Kowalewski wspomina Święta w Rosji
Były reprezentant Polski Wojciech Kowalewski wspomniał czasy, kiedy występował w ligach ukraińskiej i rosyjskiej. Przyznał, że miał wówczas czas, by okres świąteczny spędzać w Polsce, z rodziną.
– Akurat tak się fajnie składało, że mimo wielu lat w zagranicznych klubach okres Bożego Narodzenia mogłem spędzać w Polsce, według naszej tradycji. Miałem w tym czasie urlopy, bo tamte ligi nie grały – powiedział były bramkarz.

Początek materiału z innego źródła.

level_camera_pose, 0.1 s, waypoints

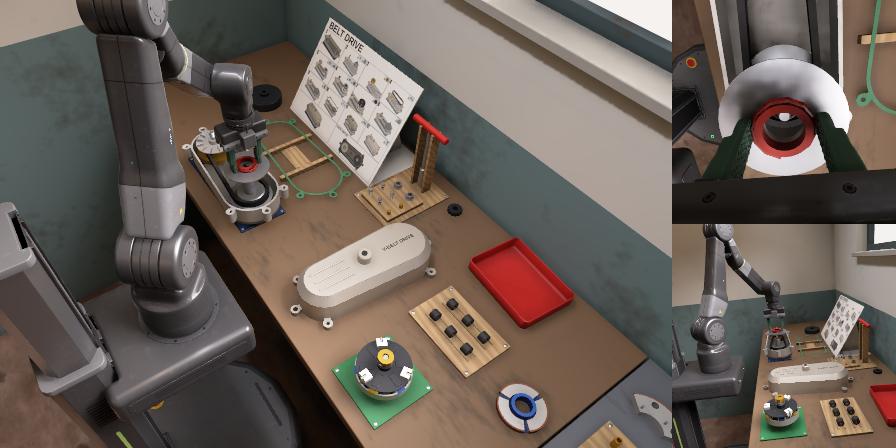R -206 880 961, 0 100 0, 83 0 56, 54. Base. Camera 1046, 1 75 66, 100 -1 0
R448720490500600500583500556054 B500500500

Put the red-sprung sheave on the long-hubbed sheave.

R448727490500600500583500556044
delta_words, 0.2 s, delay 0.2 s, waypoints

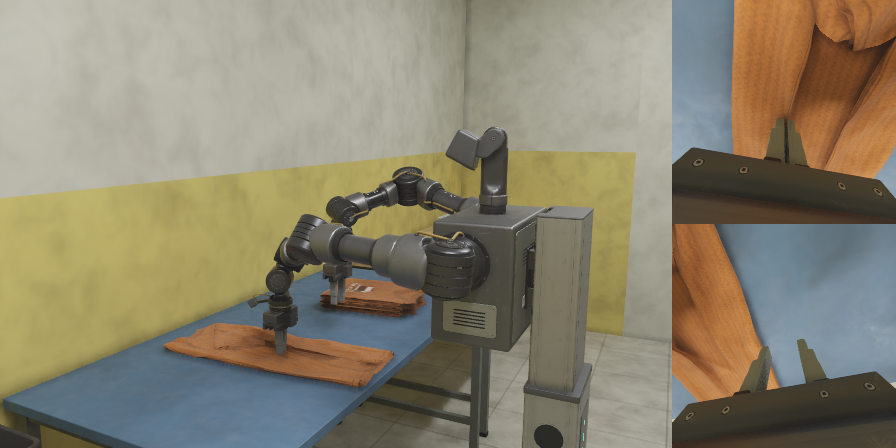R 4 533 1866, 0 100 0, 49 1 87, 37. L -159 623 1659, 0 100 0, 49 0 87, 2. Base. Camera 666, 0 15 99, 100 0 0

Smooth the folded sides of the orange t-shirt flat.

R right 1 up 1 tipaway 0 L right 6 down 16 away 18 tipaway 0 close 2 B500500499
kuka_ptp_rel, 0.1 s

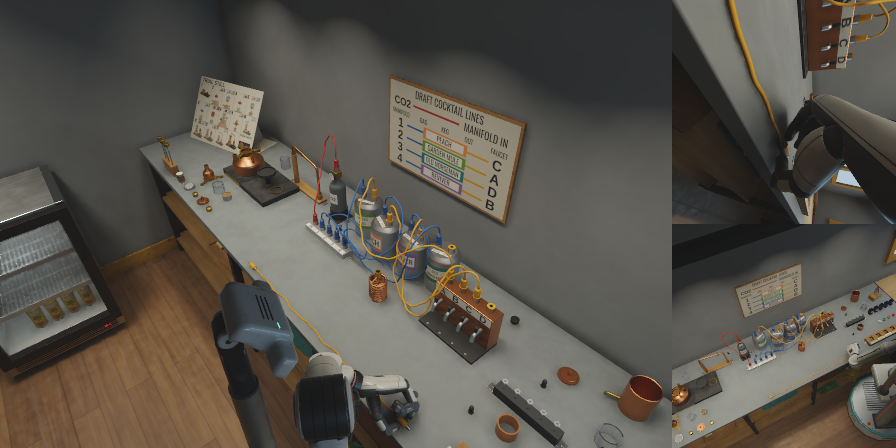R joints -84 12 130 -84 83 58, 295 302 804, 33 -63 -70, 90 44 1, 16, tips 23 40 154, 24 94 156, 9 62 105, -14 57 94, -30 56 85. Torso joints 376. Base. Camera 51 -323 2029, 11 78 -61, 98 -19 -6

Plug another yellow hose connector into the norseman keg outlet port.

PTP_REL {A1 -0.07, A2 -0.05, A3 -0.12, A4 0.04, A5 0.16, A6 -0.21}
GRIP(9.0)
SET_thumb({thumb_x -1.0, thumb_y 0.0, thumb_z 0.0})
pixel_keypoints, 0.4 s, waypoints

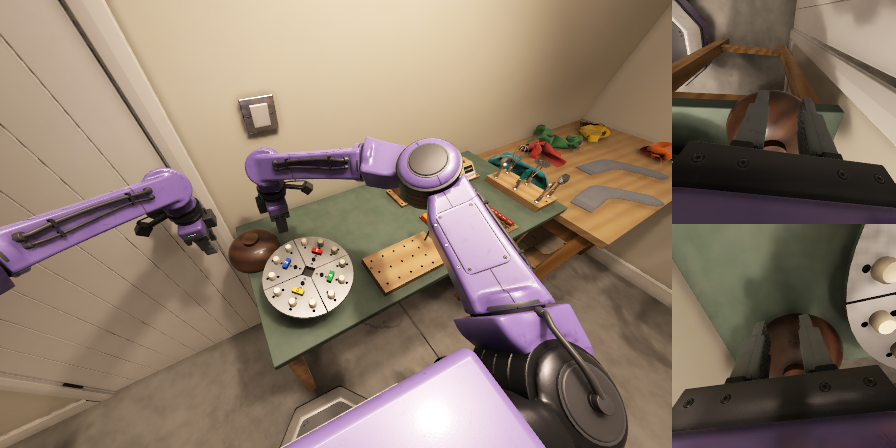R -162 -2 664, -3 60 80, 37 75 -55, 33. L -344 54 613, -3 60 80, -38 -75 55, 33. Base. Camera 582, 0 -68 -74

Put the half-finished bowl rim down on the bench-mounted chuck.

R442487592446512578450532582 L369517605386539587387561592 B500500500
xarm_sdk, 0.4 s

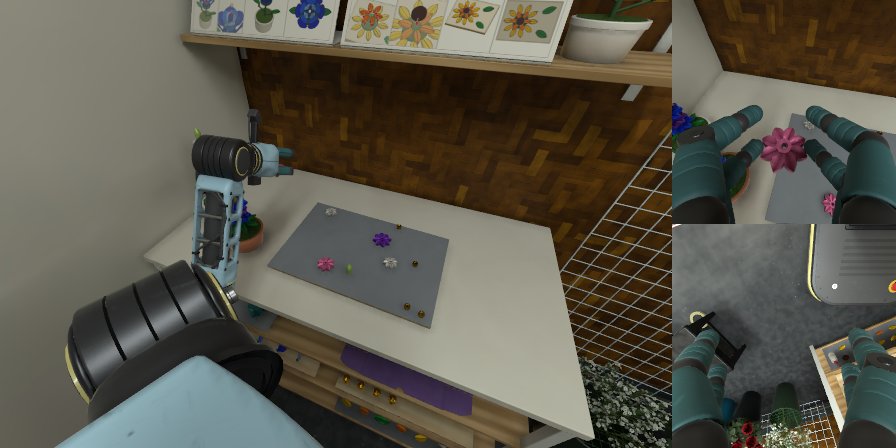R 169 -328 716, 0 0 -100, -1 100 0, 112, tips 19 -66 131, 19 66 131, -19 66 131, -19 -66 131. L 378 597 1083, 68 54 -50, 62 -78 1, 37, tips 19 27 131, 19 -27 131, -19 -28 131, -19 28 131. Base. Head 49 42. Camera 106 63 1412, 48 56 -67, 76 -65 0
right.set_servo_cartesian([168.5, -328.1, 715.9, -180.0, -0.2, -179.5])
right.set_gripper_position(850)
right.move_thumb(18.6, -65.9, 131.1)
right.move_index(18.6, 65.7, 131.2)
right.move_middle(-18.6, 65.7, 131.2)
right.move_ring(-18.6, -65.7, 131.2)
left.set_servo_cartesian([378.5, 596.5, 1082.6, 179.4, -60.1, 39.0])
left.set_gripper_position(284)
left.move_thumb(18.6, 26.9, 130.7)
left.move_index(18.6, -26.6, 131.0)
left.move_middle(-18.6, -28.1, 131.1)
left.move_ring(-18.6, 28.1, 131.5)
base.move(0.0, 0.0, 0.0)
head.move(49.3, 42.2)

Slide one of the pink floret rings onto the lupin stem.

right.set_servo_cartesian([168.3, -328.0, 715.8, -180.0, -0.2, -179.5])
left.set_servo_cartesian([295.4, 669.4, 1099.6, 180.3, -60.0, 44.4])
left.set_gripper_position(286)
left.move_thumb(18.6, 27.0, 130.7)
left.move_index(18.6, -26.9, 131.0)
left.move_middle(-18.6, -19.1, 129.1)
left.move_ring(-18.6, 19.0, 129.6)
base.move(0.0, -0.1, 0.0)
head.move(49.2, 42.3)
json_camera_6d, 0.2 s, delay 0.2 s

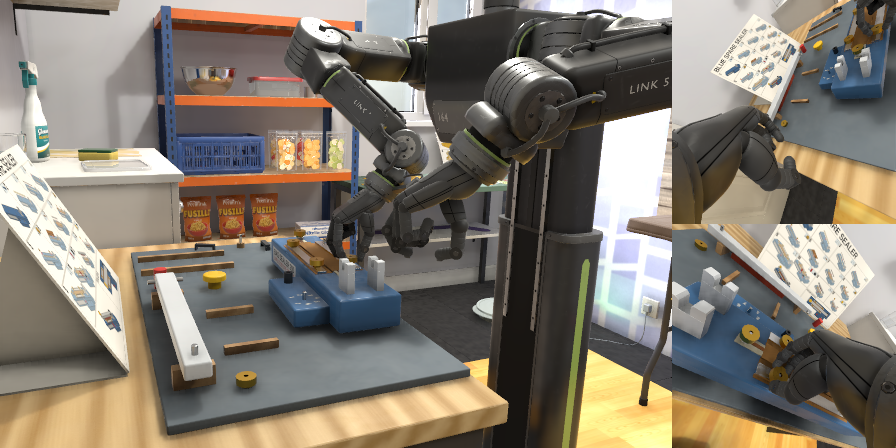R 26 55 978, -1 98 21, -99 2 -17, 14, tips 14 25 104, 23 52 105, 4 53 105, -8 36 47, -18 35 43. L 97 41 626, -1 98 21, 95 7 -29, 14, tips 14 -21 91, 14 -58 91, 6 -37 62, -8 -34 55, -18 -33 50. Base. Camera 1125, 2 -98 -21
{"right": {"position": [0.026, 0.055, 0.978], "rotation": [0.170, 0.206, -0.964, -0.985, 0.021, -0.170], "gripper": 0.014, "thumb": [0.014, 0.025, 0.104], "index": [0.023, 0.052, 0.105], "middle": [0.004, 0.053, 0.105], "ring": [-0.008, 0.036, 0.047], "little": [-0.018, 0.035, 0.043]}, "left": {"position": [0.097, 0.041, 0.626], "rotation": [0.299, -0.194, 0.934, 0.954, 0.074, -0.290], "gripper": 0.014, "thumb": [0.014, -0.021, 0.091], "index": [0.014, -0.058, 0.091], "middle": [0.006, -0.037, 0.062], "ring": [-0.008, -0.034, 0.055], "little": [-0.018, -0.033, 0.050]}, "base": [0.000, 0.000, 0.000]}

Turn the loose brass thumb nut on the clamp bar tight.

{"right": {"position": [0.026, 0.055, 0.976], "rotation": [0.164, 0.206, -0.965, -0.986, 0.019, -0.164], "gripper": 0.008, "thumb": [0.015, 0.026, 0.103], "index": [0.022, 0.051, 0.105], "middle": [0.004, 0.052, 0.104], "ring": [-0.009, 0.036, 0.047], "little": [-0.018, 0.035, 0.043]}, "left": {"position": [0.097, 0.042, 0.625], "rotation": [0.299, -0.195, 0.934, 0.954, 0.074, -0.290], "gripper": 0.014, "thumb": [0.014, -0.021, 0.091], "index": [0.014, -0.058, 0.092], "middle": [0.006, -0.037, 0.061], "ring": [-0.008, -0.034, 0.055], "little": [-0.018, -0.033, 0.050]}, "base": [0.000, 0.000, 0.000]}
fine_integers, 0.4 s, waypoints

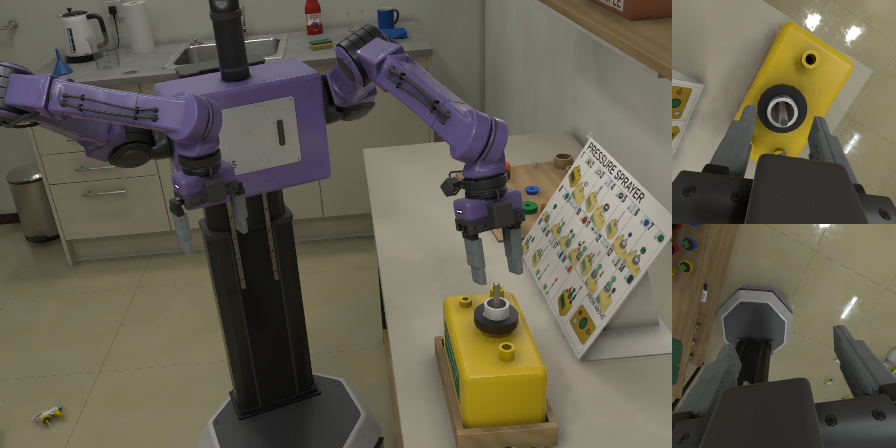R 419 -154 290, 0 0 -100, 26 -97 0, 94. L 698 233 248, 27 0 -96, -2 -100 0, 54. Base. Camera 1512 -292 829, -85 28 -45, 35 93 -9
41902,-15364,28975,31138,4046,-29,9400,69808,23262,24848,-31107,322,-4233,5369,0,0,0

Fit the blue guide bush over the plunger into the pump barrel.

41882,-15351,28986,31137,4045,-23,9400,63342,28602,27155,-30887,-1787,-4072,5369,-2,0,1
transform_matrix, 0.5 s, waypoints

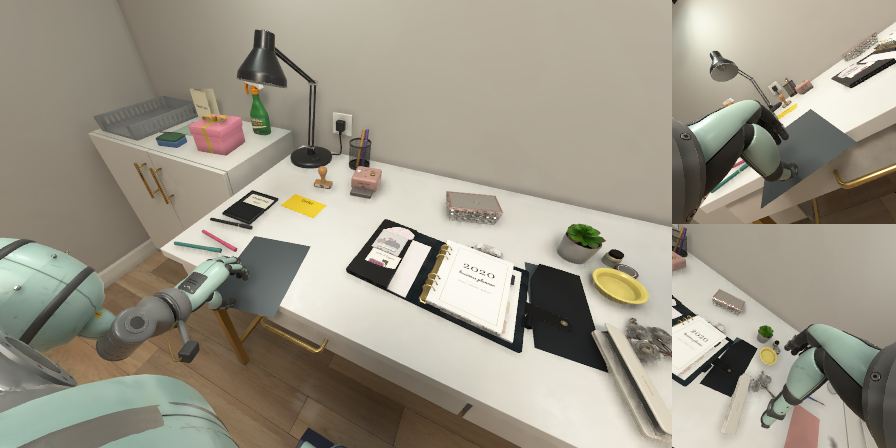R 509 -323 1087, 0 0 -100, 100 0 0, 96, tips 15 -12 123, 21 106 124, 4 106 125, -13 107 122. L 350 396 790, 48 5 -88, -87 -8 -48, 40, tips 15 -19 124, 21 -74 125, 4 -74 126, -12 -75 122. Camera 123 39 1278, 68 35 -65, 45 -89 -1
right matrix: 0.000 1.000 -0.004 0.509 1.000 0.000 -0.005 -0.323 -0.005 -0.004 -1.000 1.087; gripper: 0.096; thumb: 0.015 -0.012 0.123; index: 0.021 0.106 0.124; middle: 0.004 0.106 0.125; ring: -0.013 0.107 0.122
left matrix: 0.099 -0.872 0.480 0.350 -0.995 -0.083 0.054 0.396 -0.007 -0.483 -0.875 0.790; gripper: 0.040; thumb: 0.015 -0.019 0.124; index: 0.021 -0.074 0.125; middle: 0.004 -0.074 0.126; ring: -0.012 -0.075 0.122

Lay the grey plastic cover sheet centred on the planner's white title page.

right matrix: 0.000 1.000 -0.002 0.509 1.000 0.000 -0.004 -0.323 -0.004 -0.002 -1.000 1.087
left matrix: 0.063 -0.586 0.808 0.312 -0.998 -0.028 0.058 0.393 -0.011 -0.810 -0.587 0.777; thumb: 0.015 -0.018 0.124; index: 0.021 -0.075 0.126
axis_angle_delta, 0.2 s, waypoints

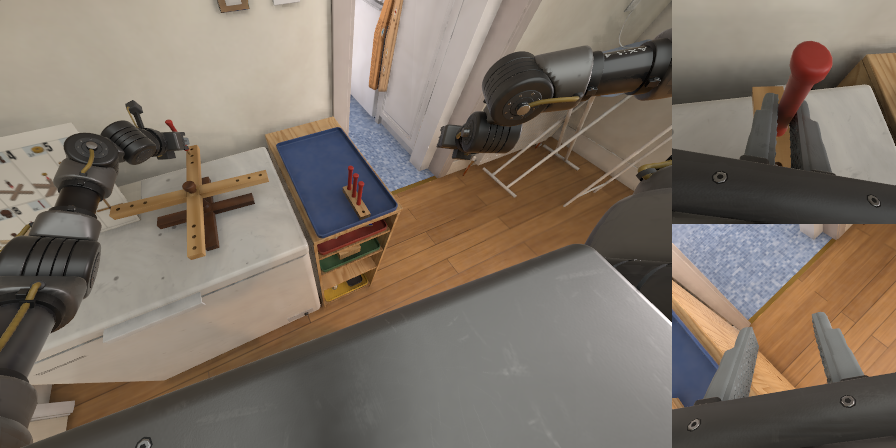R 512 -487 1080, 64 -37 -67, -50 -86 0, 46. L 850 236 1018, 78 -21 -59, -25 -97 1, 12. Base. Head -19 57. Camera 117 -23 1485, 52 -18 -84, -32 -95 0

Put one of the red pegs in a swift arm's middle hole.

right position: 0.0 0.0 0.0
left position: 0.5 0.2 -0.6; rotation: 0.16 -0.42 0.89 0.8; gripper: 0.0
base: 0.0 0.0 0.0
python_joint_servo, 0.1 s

– Tam święta trwają od Nowego Roku praktycznie do 10 stycznia. Administracyjnie ten okres to paraliż kraju. Najważniejszy, kilka dni przed prawosławnym Bożym Narodzeniem, jest 1 stycznia. Właśnie wówczas przychodzi Dziadek Mróz, jest jołka, wręcza się prezenty. Czasami piłkarskie urlopy w Rosji kończyły się, o ile pamiętam, 5-6 stycznia, więc koledzy z drużyny obchodzili święta już na zgrupowaniach – dodał były zawodnik rosyjskich i ukraińskich klubów.